In the remaining district races, this is how the Inquirer surveys the landscape.

* First (South Philadelphia, Society Hill and the lower river wards). Republican Constance M. McHugh, a longtime Pennsport activist, is a better choice than former Councilman James J. Tayoun, a Democrat and one of the city's premier political wheeler-dealers.

* Second (parts of Center City, South and Southwest Philadelphia). Democrat Anna C. Verna has indulged in political favoritism on occasion. But on the whole, she has a record of conscientious service and deserves re-election over her Republican challenger George Hatton.

* Third (West Philadelphia). Democratic incumbent Lucien E. Blackwell works hard for his district and is a power on Council. Were he being seriously challenged, it might be worth discussing some of his deficiencies. Unfortunately, his opponent is Roy Calarese, 29, a Republican, who has a lot of gripes about city services but few realistic solutions.

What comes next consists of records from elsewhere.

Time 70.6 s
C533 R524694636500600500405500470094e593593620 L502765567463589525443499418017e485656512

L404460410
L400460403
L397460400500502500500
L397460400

* Fourth (East Falls, Manayunk, Roxborough, Overbrook and Wynnefield). In this case, the Republican upstart, David N. Singer, 25, seems to be reaching out to diverse populations, forging coalitions and promoting programs that make sense. As a former director of constituent services for Councilman Thacher Longstreth, he presumably knows how to deliver. Incumbent Democrat Ann J. Land has been a disappointment.

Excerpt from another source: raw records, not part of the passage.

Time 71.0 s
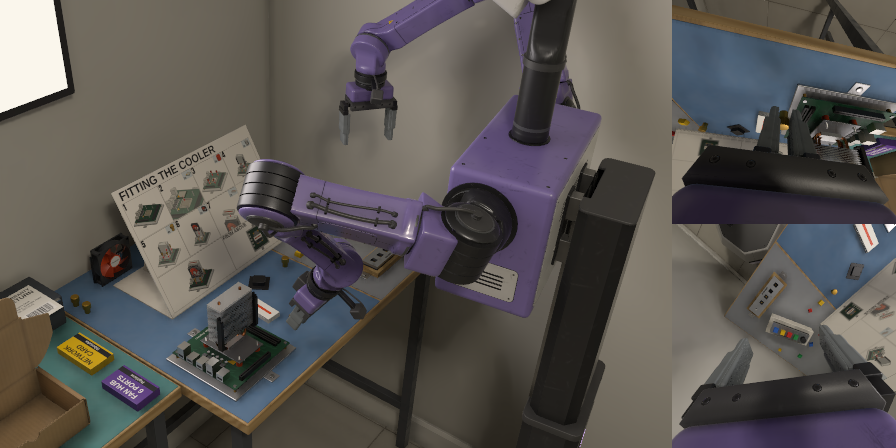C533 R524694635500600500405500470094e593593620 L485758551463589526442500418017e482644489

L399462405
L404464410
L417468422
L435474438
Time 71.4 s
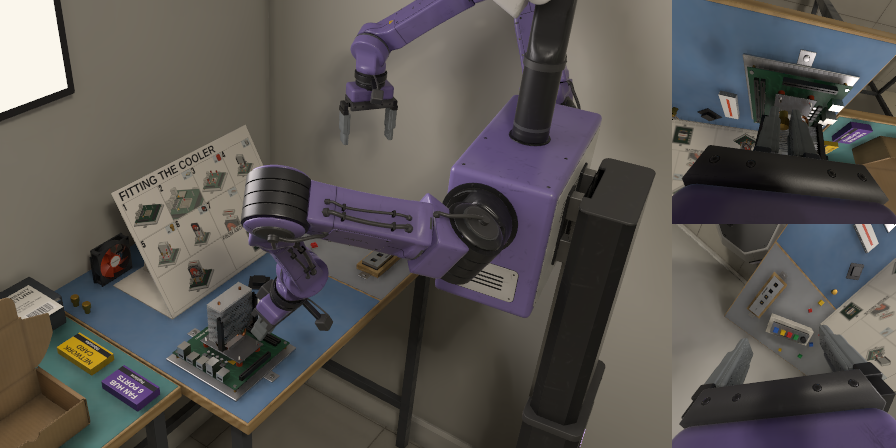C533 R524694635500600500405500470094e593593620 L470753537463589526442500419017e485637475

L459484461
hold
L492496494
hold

* Fifth (North Philadelphia and parts of Center City). Democratic incumbent John F. Street can be offensive in his dealings with colleagues. And it didn't look too good when Mr. Street, the chairman of the Council's Appropriations Committee, filed for bankruptcy earlier this year. But there's agreement that he is one of the brighter, harder-working members on council and a powerful spokesman for his district. His opponent, Republican Michael Anthony Pinckney, does not present a serious alternative.

* Sixth (part of the Northeast and some river wards). Council's Democratic majority leader Joan Krajewski is facing a vigorous, well-financed challenge by Republican Kevin Pasquay. Mr. Pasquay has done his homework and has demonstrated against risky chemical storage plans in the district. But Mrs. Krajewski has a good track record on serving her district and has challenged - not always successfully - some of the crasser shenanigans on Council. Mr. Pasquay talks a good game, but The Inquirer is not convinced he could do a better job.

* Seventh (Logan, Hunting Park and part of the lower Northeast). Here again, Republican Jack Kelly demonstrates a grasp of the issues and an impatience with business-as-usual on council. But Patricia A. Hughes, the Democratic incumbent, seems to have grown in office, tackling her district's workaday problems - from underdevelopment to abandoned cars - with genuine commitment. It is a close call, but Ms. Hughes is a known quantity, while Mr. Kelly is unproven.

* Ninth (Oak Lane, West Oak Lane, Olney and other north-central neighborhoods) - Former City Commissioner Marian B. Tasco, a Democrat, has a distinquished record of public service, both in voter registration drives and as a dependable aide to U.S. Rep. William Gray 3d. She is clearly the better choice over Republican novice Janet Newis Moore. Mrs. Moore, however, has shown an impressive personal commitment to her long-shot campaign, evidence of heartfelt concern for bettering conditions in the district.

* Tenth (Far Northeast) - Republican incumbent Brian J. O'Neill is facing token opposition from Democrat Cathy McAleer, who is mounting a belated candidacy. Mr. O'Neill is expected to win handily and that alone speaks to voter satisfaction with his record in serving the district.